Le quartier assyrien de Sed el-Bauchrieh a été construit durant les années trente, les membres de la communauté commençaient déjà à quitter massivement l’Irak.
Depuis qu'il est au Liban, Fady a fait plusieurs métiers. Certains membres de sa famille l'ont également suivi au quartier assyrien de Sed el-Bauchrieh.
Lui-même a rencontré une jeune fille assyrienne au Liban. Quand il avait fait sa connaissance, elle n'avait pas de papiers et venait de fuir l'Irak avec sa famille. Aujourd'hui, l'épouse de Fady a reçu sa carte de réfugiée délivrée par le HCR de l'ONU et sa famille est déjà aux États-Unis. Elle est restée au Liban avec son mari et ils ont eu des enfants qui vivent dans le pays avec des cartes de réfugiés irakiens. Comme sa femme n'avait pas de papiers lorsqu'il l'avait épousée, le jeune homme qui s'était marié à l'église au Liban n'a pas pu enregistrer son mariage en Syrie.
Fady voudrait bien pouvoir partir avec son épouse aux États-Unis. Mais son vrai rêve est de rester au Liban sans plus jamais rentrer en Syrie, et cela même si en 2005, les Syriens de la communauté assyrienne travaillant au Liban depuis des années ont eu quelques difficultés après le départ des troupes syriennes.
Il sait cependant que jamais la nationalité libanaise ne lui sera accordée. « Si j'avais la nationalité libanaise, rien ne me ferait quitter le Liban.

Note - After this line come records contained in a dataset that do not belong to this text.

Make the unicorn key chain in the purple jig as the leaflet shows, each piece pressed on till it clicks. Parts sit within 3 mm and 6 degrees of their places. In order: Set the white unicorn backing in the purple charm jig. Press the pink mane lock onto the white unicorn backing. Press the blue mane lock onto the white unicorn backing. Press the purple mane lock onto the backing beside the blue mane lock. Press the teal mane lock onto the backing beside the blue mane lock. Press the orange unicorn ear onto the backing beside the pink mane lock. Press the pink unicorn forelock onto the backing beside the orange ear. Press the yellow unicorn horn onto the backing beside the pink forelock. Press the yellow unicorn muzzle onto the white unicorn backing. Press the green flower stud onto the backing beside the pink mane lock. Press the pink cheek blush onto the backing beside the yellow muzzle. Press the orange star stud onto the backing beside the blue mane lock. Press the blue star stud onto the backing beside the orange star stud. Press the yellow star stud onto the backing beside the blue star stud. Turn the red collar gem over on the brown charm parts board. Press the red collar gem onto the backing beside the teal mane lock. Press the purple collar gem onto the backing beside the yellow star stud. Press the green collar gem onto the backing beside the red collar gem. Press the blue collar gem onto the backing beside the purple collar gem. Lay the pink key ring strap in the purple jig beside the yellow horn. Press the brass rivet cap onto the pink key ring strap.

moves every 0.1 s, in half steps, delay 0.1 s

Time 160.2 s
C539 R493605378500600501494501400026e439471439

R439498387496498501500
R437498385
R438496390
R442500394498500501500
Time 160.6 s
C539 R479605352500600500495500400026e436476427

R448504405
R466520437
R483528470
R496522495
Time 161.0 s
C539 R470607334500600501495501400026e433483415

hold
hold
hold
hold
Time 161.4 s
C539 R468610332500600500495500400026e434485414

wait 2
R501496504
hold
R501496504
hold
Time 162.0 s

Ici, le président de la République est chrétien et nous vivons en sécurité, libres et dignement dans un milieu chrétien », explique-t-il. « Dans peu de temps, en Irak et en Syrie, il n'y aura plus d'assyriens. Vous savez que nos jeunes filles, âgées entre 18 et 25 ans, attendent que les garçons de la communauté établis aux États-Unis, en Europe ou en Australie viennent pour les vacances. Ces derniers les épousent et les amènent avec eux en Occident », dit-il.